Energy crisis: What options does the government have for helping industry – and what does industry want? | Politics News

The record high prices suppliers are paying alongside shortfalls in gas supply across Europe have sparked concerns that the UK could face an energy crisis this winter.

Wholesale prices for gas have increased 250% since the start of the year, and there has been a 70% rise since August.

The rise has been put down to a number of factors, including a cold winter leaving stocks depleted, high demand for liquefied natural gas from Asia and a drop in supplies from Russia.

On today’s show, we look at how renewables could keep energy costs down this winter.
Industry has urged the government to provide a package of support ‘right now’

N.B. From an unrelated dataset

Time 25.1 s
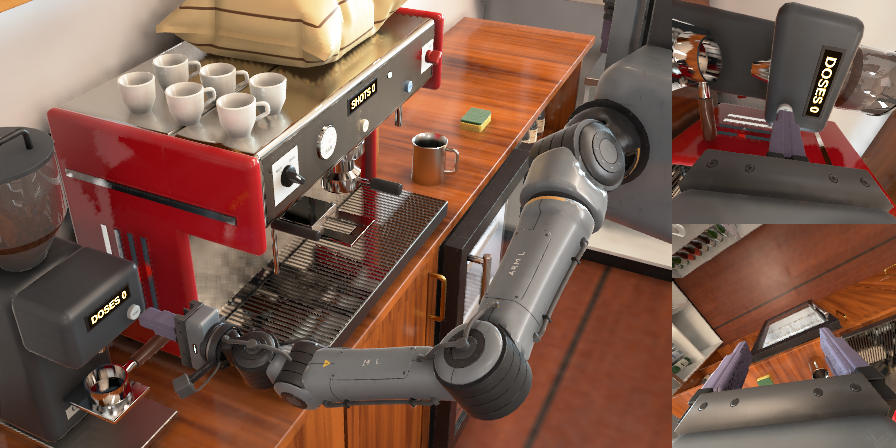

Consumers are protected from sudden price hikes by the energy price cap, but this puts pressure on suppliers as they cannot pass on the increase in wholesale gas prices to customers.

A growing list of industry players have found themselves unable to weather surging wholesale prices.

In total, more than 1.7 million customers have found their energy supplier switched as a result of the Ofgem-run SOLR process, with large players including Centrica’s British Gas, EDF Energy and Octopus Energy all picking up customers in this way.

Among the companies which have collapsed have been Avro Energy, Igloo Energy, Utility Point and Green Energy.

With fears more firms could follow, Business Secretary Kwasi Kwarteng held talks with industry leaders last week, and ministers and officials are set to continue speaking with businesses on Monday and throughout the week.

The government is facing demands for “immediate action” to protect firms from rising costs, but what are the possible measures that could be taken?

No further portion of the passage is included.